The Daily Mail has been praised for exposing the greed of those running the Motability charitable scheme whereby vehicles are supplied to disabled people in exchange for their state mobility allowance. The firm had amassed £2.4 million of public money in unspent funds and claimed the money was badly needed as a cushion against business risks, while its chief executive, Mike Betts was drawing £1.7 million a year and £26 million was being spent on refurbishing its offices.

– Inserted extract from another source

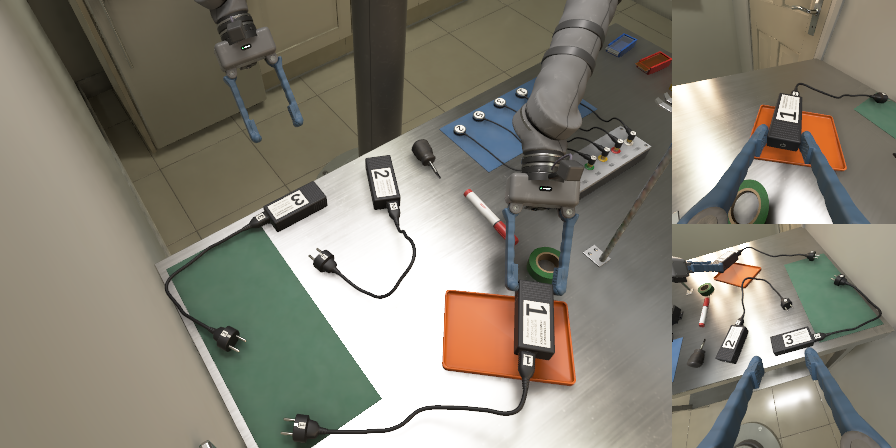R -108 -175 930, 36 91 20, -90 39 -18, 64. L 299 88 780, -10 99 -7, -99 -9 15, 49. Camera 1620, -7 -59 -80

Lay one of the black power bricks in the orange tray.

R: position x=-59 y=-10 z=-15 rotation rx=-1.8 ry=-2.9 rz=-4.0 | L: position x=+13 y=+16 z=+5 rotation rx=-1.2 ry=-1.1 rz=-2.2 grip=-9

The figures triggered a number of official inquiries and one has resulted in Motability now agreeing to release £500 million of its reserves to aid the disabled people it was set up to help.

STEALING FROM CHARITIES

o A six year jail sentence has been handed down to Nadia Ali, finance officer for charity The Carnival Village Trust, for stealing £784,000 of its funds. Ali, 34, paid the money into her own accounts over a two year period, and disguised the transfers as payments to suppliers and government bodies, stealing invoices to cover her tracks. She admitted fraud by abuse of position.

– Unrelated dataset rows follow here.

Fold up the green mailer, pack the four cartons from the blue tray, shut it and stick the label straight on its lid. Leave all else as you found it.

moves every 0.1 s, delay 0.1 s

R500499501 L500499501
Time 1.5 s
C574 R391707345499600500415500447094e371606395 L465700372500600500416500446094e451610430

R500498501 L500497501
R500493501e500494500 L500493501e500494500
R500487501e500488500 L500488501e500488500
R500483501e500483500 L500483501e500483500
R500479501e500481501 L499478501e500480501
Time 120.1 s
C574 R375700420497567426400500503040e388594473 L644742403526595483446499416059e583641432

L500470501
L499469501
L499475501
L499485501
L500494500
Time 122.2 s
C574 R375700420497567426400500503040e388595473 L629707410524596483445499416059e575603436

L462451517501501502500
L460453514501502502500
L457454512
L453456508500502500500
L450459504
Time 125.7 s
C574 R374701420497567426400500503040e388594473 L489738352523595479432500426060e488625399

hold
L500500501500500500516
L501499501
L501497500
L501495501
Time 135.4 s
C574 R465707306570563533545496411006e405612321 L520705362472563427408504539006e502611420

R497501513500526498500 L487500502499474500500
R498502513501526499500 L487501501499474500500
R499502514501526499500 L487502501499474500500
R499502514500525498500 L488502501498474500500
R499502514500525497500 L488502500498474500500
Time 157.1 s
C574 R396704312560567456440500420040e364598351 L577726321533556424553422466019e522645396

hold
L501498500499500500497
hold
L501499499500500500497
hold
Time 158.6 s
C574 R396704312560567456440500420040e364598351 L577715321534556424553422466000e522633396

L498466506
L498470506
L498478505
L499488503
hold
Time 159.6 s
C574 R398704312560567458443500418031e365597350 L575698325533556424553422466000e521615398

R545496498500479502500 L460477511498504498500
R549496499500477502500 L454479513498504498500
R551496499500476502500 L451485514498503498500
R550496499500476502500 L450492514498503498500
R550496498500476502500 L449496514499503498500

o A one year jail sentence has been handed down to Akbar Siddiqi, a fundraising organiser for the Tooting Rotary Club after he pocketed £7,500 of funds intended for Great Ormond Street Hospital. Siddiqi, 29, had been made a signatory to the club’s charity fundraising bank account and had stolen from it using a cash card.

MALE SUICIDE DROPS

The number of male suicides last year dropped to 4,382, the lowest since data was first recorded in 1981, against a total suicide toll of 5,821.

More efforts to reduce the stigma around men’s mental health may be having an effect say the Samaritans, but point out that men are still three times more likely to take their own lives.

Suicide is the biggest killer of men under 50.

BIG GAIN FOR OXFAM

The death of Richard Cousins, 58, the multi-millionaire CEO of catering firm Compass has resulted in a £41 million payment of most of his fortune to Oxfam.

Mr Cousins died with his two sons, his fiancee and her daughter and his pilot when their plane plunged into the Haweksbury river near Sydney, Australia on New Year’s Eve last year. A year before this he had inserted a “common tragedy clause” into his will, which meant that if he were to be killed with his immediate family, which he was the charity would receive most of his fortune.

Earlier this year, and after Mr Cousins had died, senior Oxfam executives were found to be using Oxfam money to pay for prostitutes in Haiti, resulting in thousands of cancelled donations.